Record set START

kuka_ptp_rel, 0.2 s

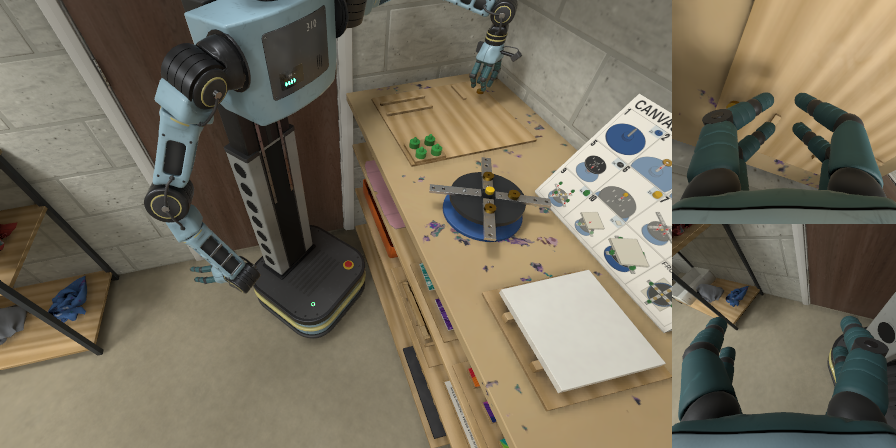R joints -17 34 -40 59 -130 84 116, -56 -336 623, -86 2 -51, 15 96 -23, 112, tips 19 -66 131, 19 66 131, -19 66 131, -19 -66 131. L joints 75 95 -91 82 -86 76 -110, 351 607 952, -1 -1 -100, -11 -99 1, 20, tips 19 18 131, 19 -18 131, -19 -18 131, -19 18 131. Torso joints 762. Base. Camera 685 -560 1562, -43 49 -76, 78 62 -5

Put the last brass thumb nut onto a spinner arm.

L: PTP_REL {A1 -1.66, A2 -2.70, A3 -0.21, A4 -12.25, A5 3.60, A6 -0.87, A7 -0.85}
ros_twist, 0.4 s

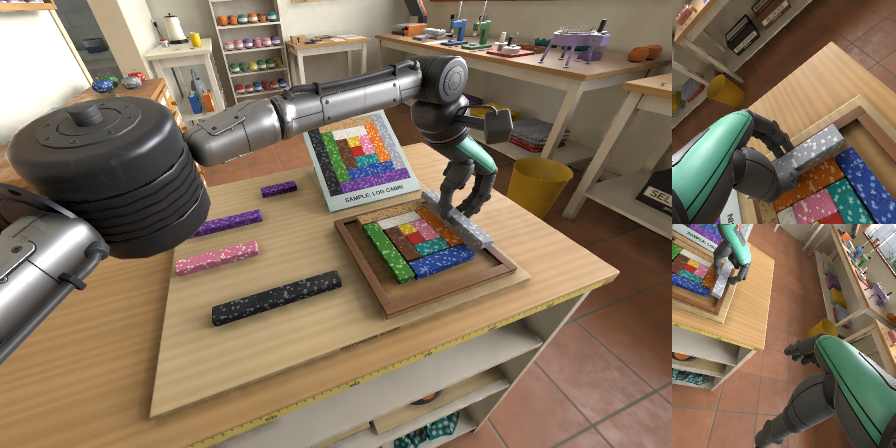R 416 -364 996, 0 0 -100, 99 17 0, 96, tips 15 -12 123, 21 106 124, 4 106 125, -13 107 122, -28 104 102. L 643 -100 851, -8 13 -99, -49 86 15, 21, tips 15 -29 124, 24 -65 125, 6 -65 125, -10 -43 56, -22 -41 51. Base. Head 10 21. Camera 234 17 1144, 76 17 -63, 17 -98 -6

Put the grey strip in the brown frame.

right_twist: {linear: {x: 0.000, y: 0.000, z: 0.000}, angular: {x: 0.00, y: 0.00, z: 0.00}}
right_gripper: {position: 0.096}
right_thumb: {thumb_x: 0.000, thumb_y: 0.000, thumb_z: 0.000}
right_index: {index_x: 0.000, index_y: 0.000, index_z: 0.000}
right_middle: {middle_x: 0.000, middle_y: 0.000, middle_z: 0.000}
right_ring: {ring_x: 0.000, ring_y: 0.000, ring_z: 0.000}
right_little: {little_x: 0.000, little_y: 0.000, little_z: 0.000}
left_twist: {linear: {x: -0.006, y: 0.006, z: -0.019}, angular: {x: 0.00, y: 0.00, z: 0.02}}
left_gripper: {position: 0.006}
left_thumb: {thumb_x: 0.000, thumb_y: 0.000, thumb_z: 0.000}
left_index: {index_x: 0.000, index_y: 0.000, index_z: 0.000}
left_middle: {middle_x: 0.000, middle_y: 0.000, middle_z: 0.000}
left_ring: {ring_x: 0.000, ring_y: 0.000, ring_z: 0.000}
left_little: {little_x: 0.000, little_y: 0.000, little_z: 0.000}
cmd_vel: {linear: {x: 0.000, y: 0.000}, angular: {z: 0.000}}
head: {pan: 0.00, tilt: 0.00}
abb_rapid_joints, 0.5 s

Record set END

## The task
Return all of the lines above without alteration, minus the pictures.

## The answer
kuka_ptp_rel, 0.2 s

R joints -17 34 -40 59 -130 84 116, -56 -336 623, -86 2 -51, 15 96 -23, 112, tips 19 -66 131, 19 66 131, -19 66 131, -19 -66 131. L joints 75 95 -91 82 -86 76 -110, 351 607 952, -1 -1 -100, -11 -99 1, 20, tips 19 18 131, 19 -18 131, -19 -18 131, -19 18 131. Torso joints 762. Base. Camera 685 -560 1562, -43 49 -76, 78 62 -5

Put the last brass thumb nut onto a spinner arm.

L: PTP_REL {A1 -1.66, A2 -2.70, A3 -0.21, A4 -12.25, A5 3.60, A6 -0.87, A7 -0.85}
ros_twist, 0.4 s

R 416 -364 996, 0 0 -100, 99 17 0, 96, tips 15 -12 123, 21 106 124, 4 106 125, -13 107 122, -28 104 102. L 643 -100 851, -8 13 -99, -49 86 15, 21, tips 15 -29 124, 24 -65 125, 6 -65 125, -10 -43 56, -22 -41 51. Base. Head 10 21. Camera 234 17 1144, 76 17 -63, 17 -98 -6

Put the grey strip in the brown frame.

right_twist: {linear: {x: 0.000, y: 0.000, z: 0.000}, angular: {x: 0.00, y: 0.00, z: 0.00}}
right_gripper: {position: 0.096}
right_thumb: {thumb_x: 0.000, thumb_y: 0.000, thumb_z: 0.000}
right_index: {index_x: 0.000, index_y: 0.000, index_z: 0.000}
right_middle: {middle_x: 0.000, middle_y: 0.000, middle_z: 0.000}
right_ring: {ring_x: 0.000, ring_y: 0.000, ring_z: 0.000}
right_little: {little_x: 0.000, little_y: 0.000, little_z: 0.000}
left_twist: {linear: {x: -0.006, y: 0.006, z: -0.019}, angular: {x: 0.00, y: 0.00, z: 0.02}}
left_gripper: {position: 0.006}
left_thumb: {thumb_x: 0.000, thumb_y: 0.000, thumb_z: 0.000}
left_index: {index_x: 0.000, index_y: 0.000, index_z: 0.000}
left_middle: {middle_x: 0.000, middle_y: 0.000, middle_z: 0.000}
left_ring: {ring_x: 0.000, ring_y: 0.000, ring_z: 0.000}
left_little: {little_x: 0.000, little_y: 0.000, little_z: 0.000}
cmd_vel: {linear: {x: 0.000, y: 0.000}, angular: {z: 0.000}}
head: {pan: 0.00, tilt: 0.00}
abb_rapid_joints, 0.5 s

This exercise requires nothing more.